Под самым потолком висел огромный телевизор. Спинка стула находилась в нескольких сантиметрах от края постели.
– Неплохо, – бросил Хайани.
В госпиталях слухи распространяются намного быстрее, чем где бы то ни было. На протяжении двух дней весь персонал шептался о новой юридической фирме, начавшей работать в палате номер триста двенадцать.
– Надеюсь, с докторами вы судиться не собираетесь?
– Нет. За тринадцать лет занятий юриспруденцией я ни разу не возбудил дела против врача. Или больницы. – Встав, Патрик повернулся к Хайани.
– Я сразу понял, что вы мне понравитесь. – Врач осторожно осмотрел следы ожогов на груди Патрика. – Как вы себя чувствуете?
– Прекрасно, – заверил его Патрик.
Любопытные сестры, заглядывавшие в палату каждые полчаса, никогда не забывали задать ему этот вопрос: “Как вы себя чувствуете?” “Прекрасно”, – отвечал им Патрик.
– Вы спали сегодня? – Хайани занялся его левым бедром.
– Нет. Без таблеток сон не приходит, а принимать их днем мне не хочется.
Правда же заключалась в том, что при снующих туда и сюда сестрах и сиделках никакой сон был невозможен.
Усевшись на край постели, Патрик посмотрел на врача:
– Могу я вам кое-что сказать?
Хайани поднял голову:
– Конечно.
Патрик скосил глаза влево и вправо, словно опасался увидеть торчащие из углов уши.
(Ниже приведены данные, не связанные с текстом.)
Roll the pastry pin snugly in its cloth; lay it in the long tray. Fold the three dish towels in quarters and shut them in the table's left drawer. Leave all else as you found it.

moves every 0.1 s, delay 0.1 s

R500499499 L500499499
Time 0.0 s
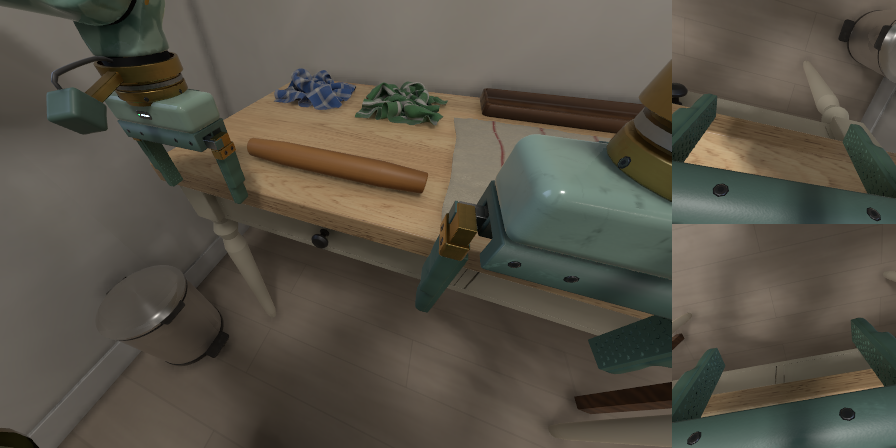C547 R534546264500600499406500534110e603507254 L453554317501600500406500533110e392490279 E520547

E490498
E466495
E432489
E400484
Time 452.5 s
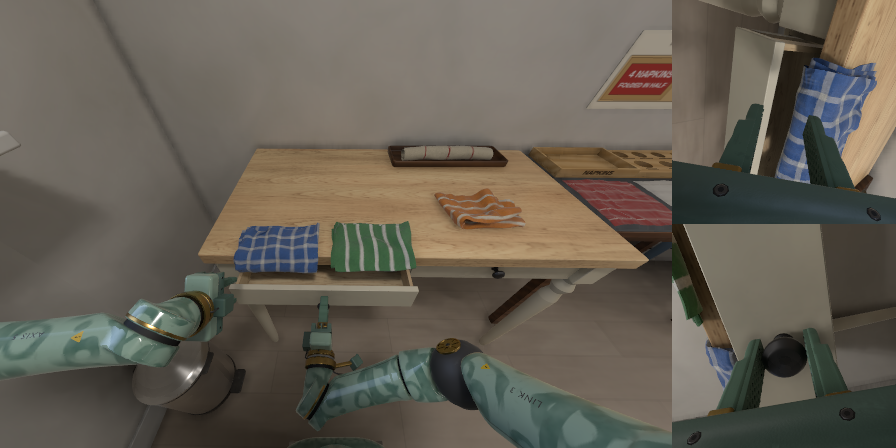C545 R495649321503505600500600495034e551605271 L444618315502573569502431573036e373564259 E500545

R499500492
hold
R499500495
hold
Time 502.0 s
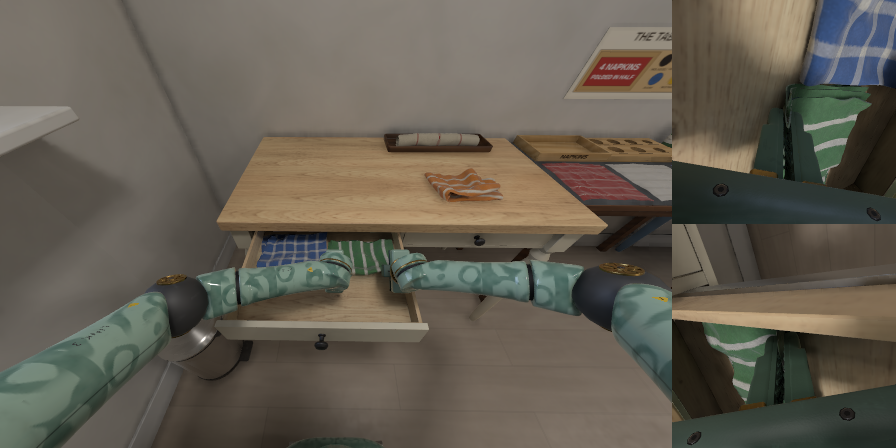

– В бытность юристом, – негромко начал он, –у меня имелся клиент, банкир, которого уличили в растрате. Мужчина сорока с небольшим, женат, трое детей-подростков. Отличный парень, но совершил глупость. Его арестовали дома поздно ночью и привезли в окружную тюрьму. Она была переполнена, так что пришлось делить камеру с двумя молодыми хулиганами и чернокожими, отвратительными до невозможности. Прежде всего ему заткнули рот. Потом его избили, а потом сделали такое, о чем лучше не говорить. Через два часа после того, как его схватили в гостиной, где он сидел перед экраном телевизора, он валялся полумертвый в тюремной камере в трех километрах от дома. – Патрик низко опустил подбородок и потер переносицу.
Хайани коснулся его плеча.
– Вы не должны допустить, чтобы такое же случилось и со мной, док, – сказал Патрик напрягшимся голосом; глаза его повлажнели.
– Не беспокойтесь.
– Меня ужасает сама мысль об этом, а по ночам душат кошмары.
– Даю вам слово, Патрик.
– Видит Господь, я уже достаточно испытал.
– Обещаю, Патрик.
* * *
Очередного следователя, суетливого маленького человечка, звали Уоррен. Он курил сигарету за сигаретой и смотрел на мир сквозь толстые темные очки. Глаза его оставались невидимыми. Левая рука подносила ко рту сигарету, правая работала ручкой. Скорчившись над аккуратными стопками бумаги, он задавал вопросы игравшему скрепкой Стефано, чей адвокат сражался с ноутбуком.
– Когда вы создали свой консорциум? – спросил Уоррен.
– Потеряв след в Нью-Йорке, мы решили выждать. Слушали и собирали информацию. Проверили все, что имелось.